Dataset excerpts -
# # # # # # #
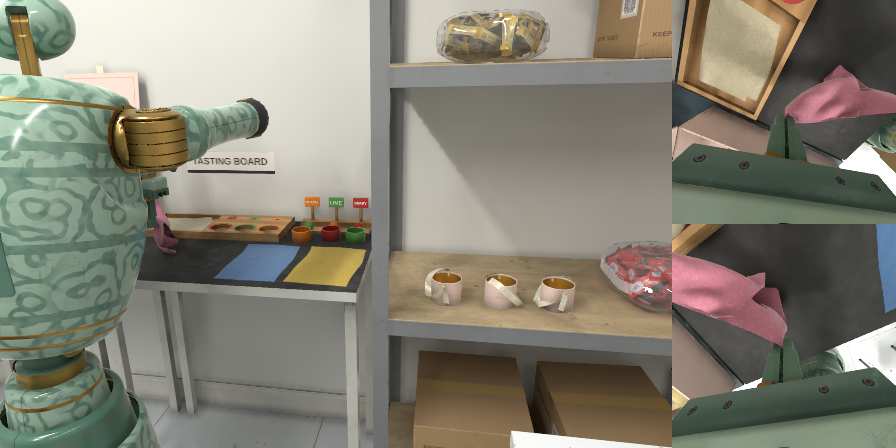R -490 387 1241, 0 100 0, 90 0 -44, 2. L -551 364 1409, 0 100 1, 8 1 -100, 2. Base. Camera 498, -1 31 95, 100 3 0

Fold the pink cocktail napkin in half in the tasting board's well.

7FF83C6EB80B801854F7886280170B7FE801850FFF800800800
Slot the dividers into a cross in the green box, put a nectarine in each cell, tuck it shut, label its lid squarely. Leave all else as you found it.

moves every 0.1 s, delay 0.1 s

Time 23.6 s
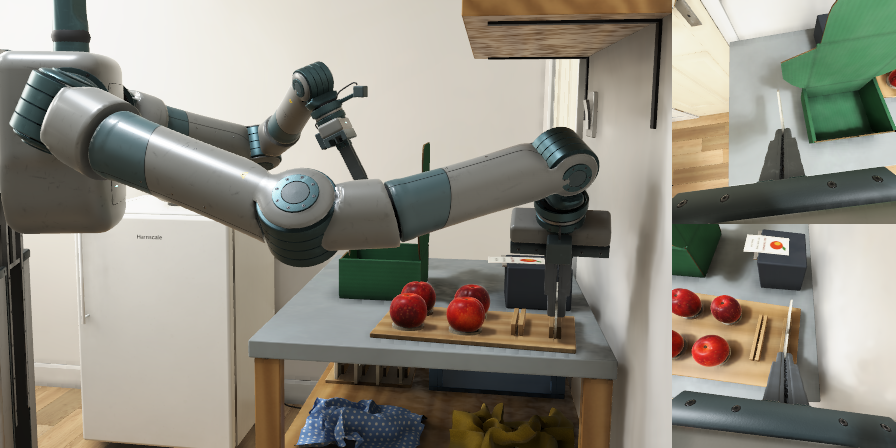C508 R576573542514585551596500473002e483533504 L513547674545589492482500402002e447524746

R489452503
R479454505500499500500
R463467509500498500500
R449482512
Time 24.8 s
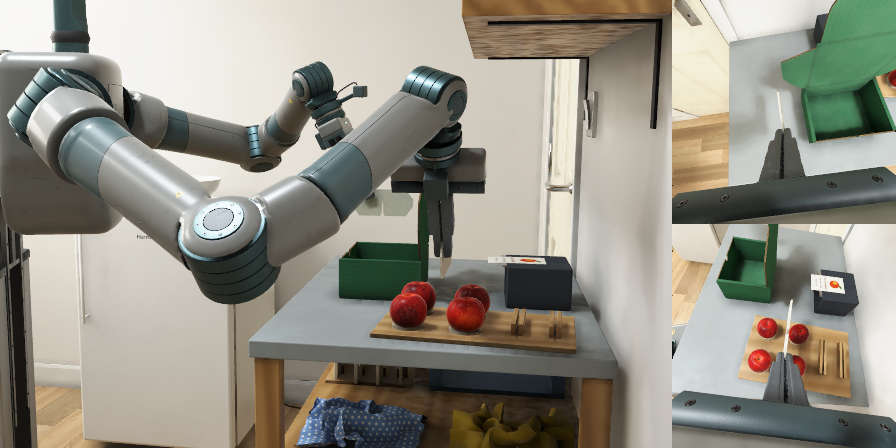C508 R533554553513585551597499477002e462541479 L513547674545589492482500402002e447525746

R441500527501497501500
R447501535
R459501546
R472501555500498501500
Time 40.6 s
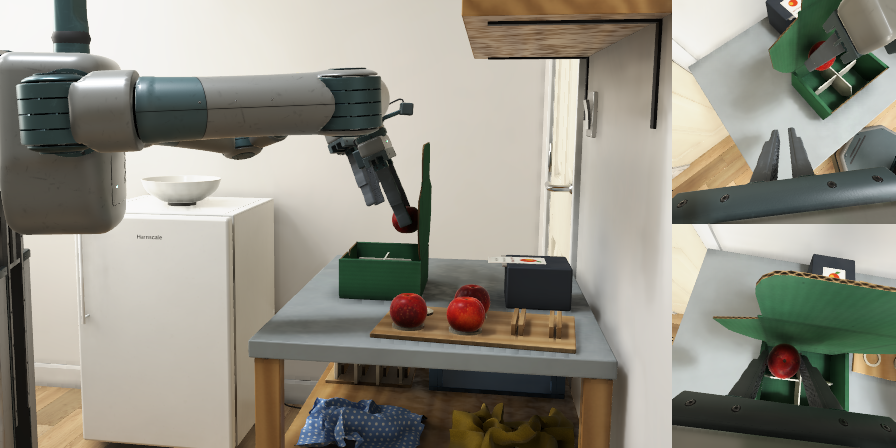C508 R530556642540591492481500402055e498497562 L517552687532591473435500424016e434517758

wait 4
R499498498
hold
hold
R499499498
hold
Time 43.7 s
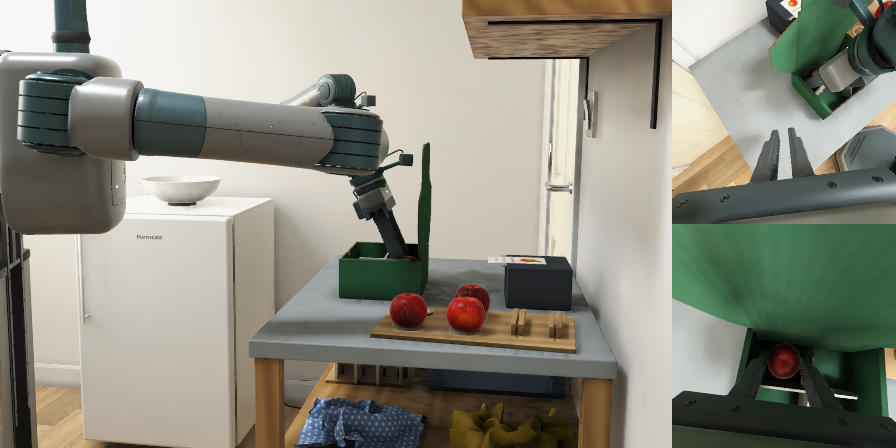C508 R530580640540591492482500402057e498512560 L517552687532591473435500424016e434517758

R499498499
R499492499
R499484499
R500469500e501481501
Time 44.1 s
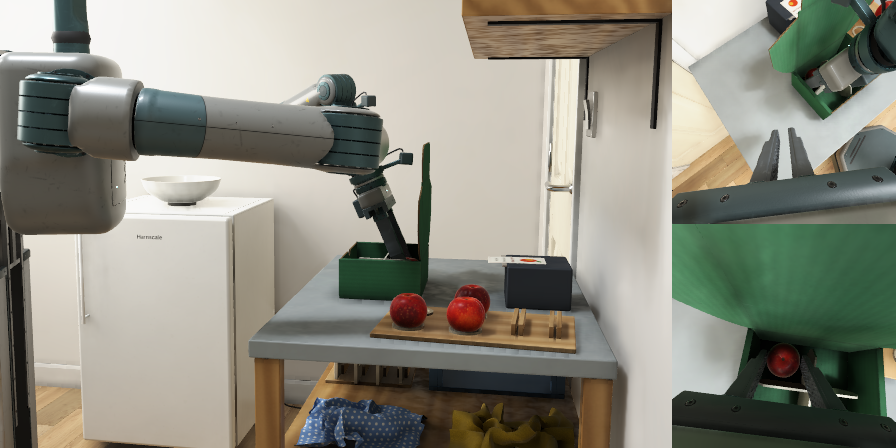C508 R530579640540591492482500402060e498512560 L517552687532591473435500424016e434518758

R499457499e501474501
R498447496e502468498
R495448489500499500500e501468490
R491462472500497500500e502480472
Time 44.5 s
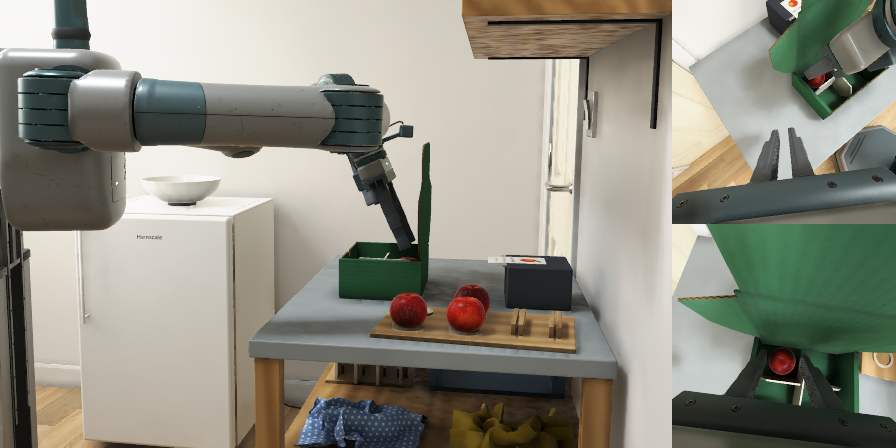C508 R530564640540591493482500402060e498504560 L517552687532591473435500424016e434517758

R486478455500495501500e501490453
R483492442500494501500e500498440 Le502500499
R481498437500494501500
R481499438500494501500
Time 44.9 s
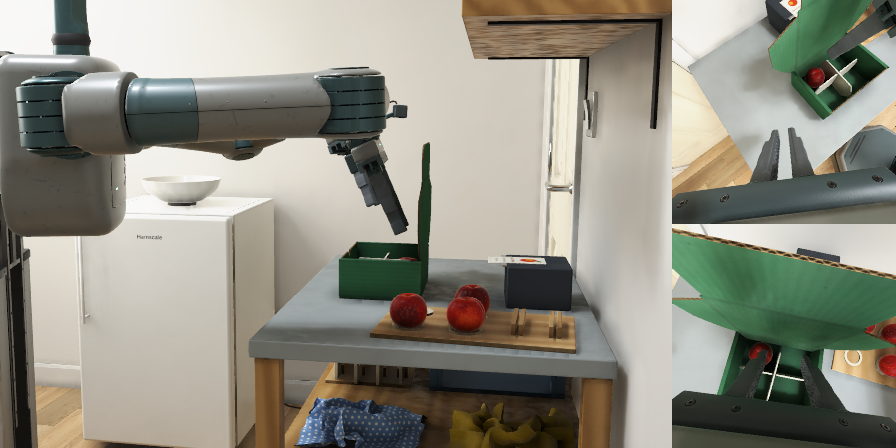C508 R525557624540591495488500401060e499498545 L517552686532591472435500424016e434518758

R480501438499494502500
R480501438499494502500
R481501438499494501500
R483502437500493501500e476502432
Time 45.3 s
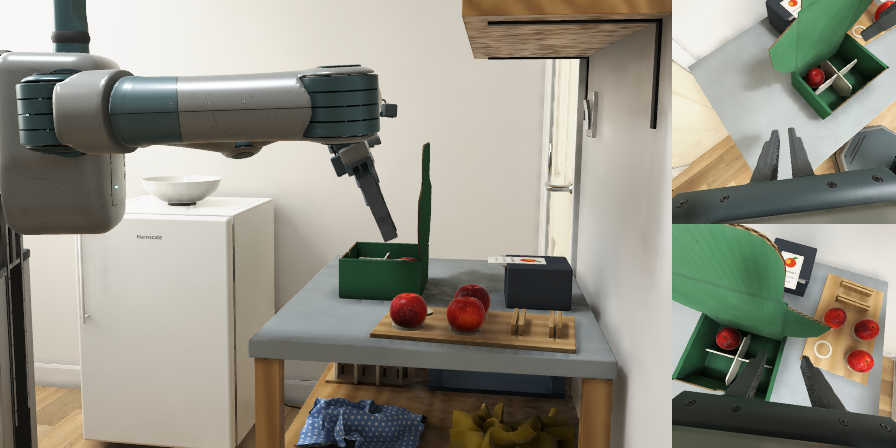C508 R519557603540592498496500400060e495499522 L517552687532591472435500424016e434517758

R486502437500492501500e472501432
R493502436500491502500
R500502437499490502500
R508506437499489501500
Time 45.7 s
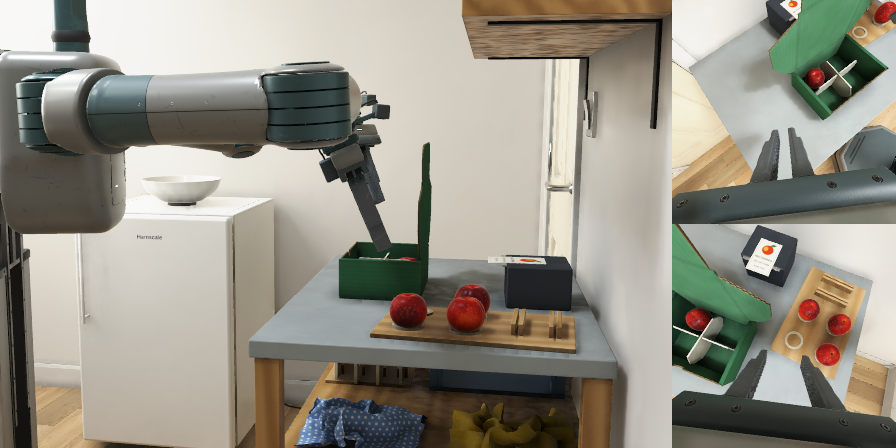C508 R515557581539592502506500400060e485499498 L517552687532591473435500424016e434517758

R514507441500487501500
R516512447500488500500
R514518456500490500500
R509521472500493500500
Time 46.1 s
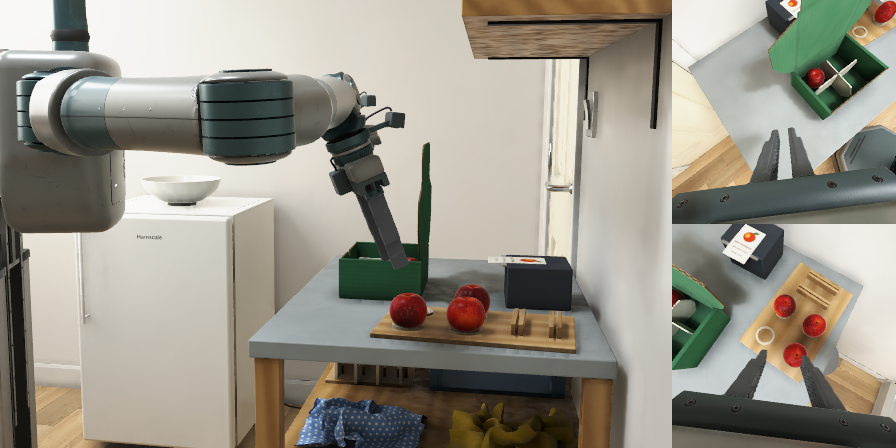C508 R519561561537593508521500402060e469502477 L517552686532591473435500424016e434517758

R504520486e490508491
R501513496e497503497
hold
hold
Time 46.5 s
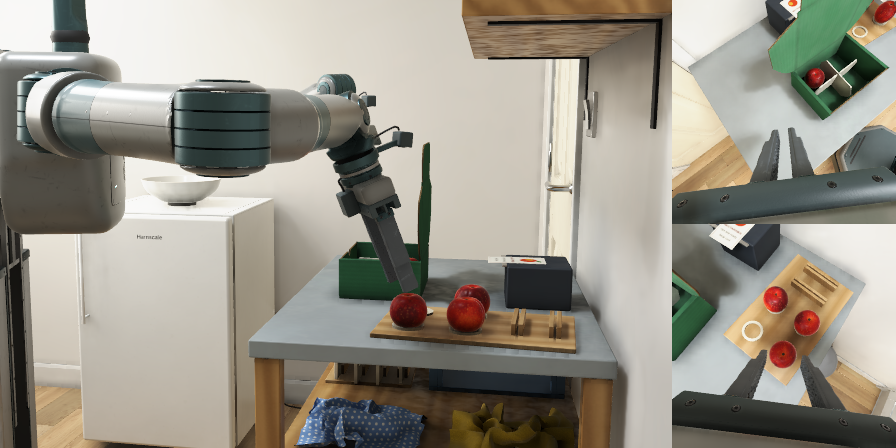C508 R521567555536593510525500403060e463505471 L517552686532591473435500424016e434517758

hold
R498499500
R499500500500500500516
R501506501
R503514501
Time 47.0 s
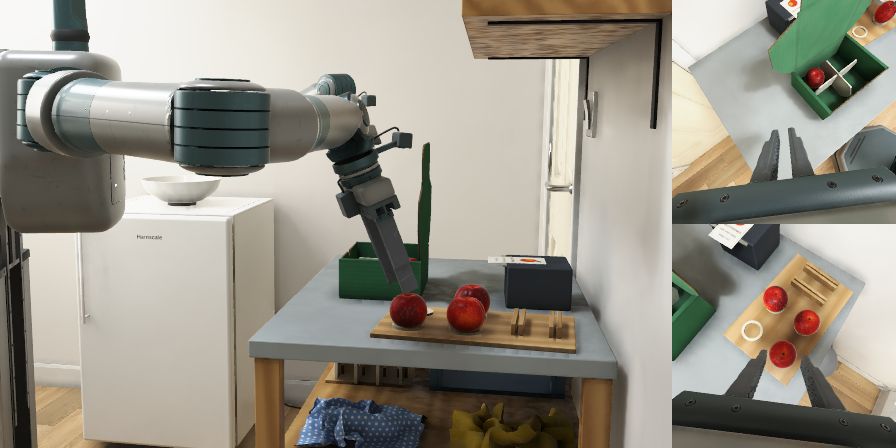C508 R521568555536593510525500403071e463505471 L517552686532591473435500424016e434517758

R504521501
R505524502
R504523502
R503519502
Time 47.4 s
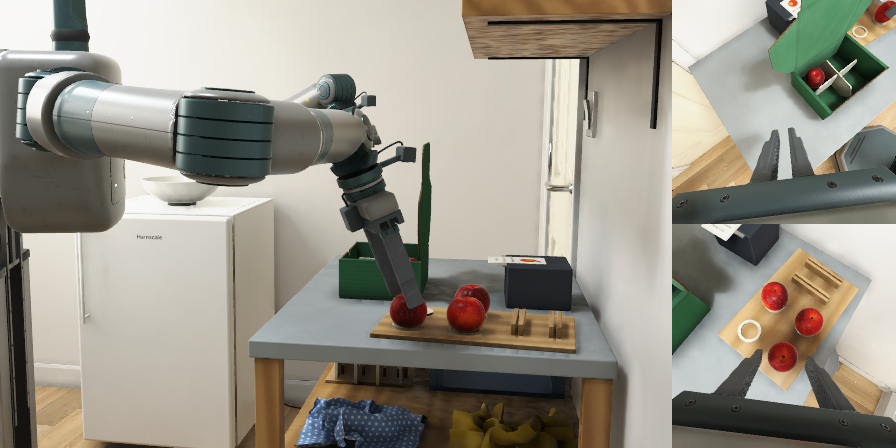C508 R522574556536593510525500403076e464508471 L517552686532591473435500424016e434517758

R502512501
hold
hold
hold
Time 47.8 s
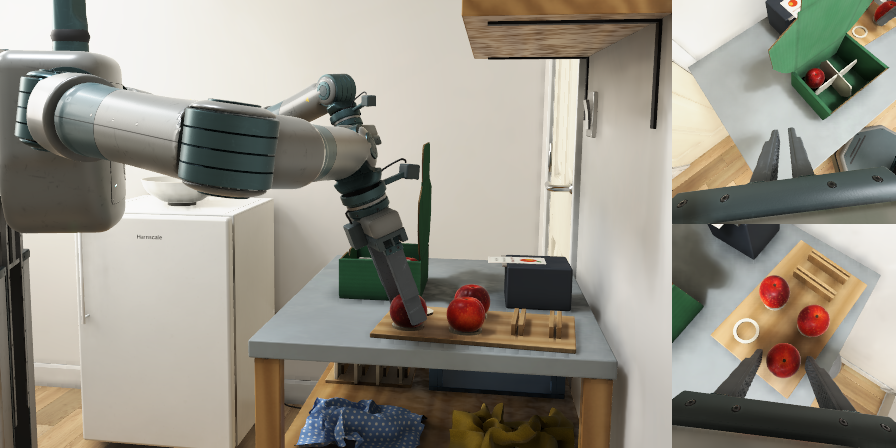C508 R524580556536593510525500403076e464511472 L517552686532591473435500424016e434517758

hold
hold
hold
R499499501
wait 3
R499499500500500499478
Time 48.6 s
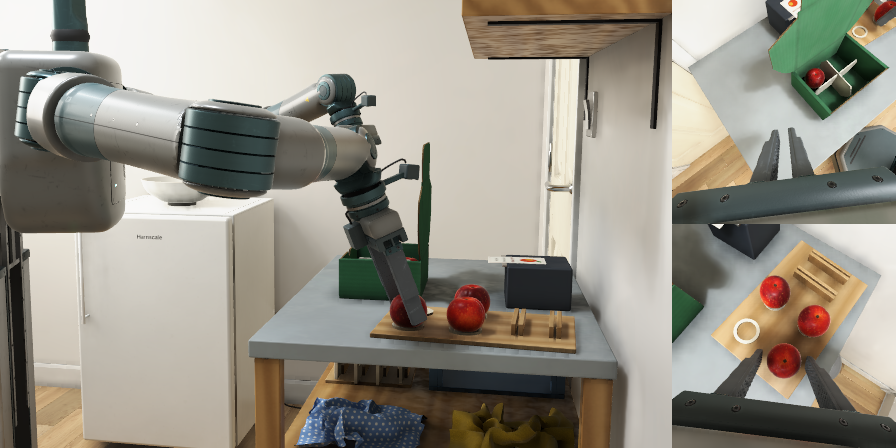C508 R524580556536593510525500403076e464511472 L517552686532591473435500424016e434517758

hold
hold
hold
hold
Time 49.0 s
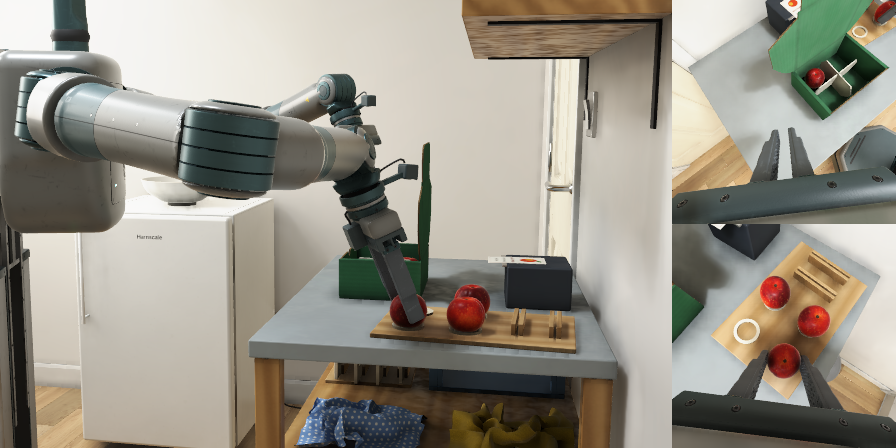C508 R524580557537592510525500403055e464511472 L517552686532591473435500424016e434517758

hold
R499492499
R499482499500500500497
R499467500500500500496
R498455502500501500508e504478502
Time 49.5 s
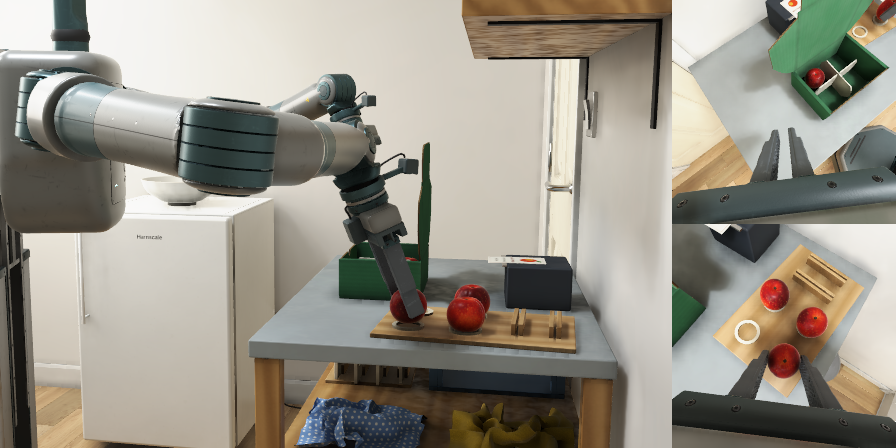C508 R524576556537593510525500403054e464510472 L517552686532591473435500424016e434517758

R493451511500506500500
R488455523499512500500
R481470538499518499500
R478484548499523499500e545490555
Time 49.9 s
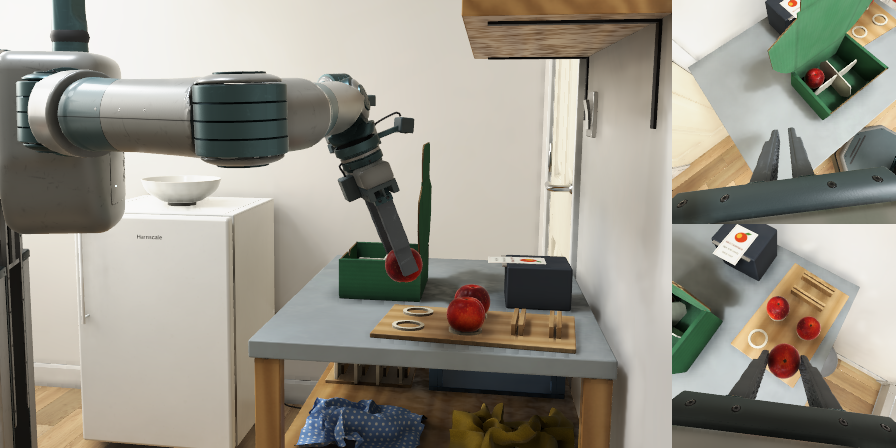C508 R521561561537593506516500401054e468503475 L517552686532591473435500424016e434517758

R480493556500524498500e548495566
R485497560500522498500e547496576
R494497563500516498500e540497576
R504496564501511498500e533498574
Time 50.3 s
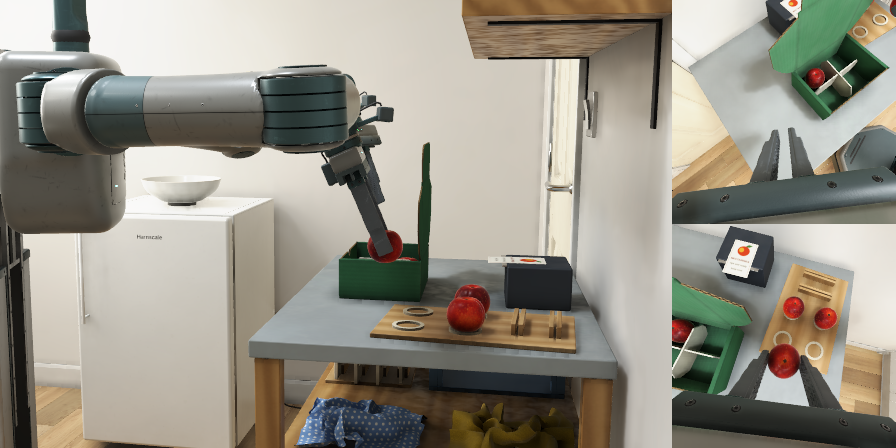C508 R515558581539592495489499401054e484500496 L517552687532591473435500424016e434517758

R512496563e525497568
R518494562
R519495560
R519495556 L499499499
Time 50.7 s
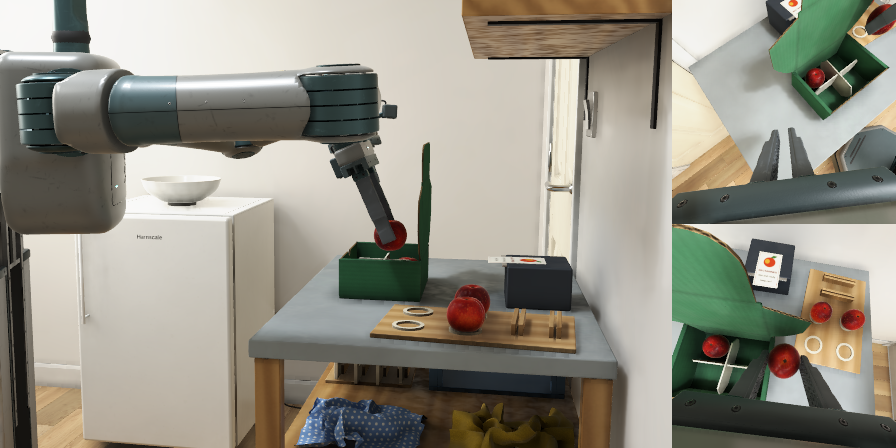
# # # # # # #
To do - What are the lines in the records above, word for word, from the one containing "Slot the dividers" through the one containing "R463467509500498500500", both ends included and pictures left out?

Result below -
Slot the dividers into a cross in the green box, put a nectarine in each cell, tuck it shut, label its lid squarely. Leave all else as you found it.

moves every 0.1 s, delay 0.1 s

Time 23.6 s
C508 R576573542514585551596500473002e483533504 L513547674545589492482500402002e447524746

R489452503
R479454505500499500500
R463467509500498500500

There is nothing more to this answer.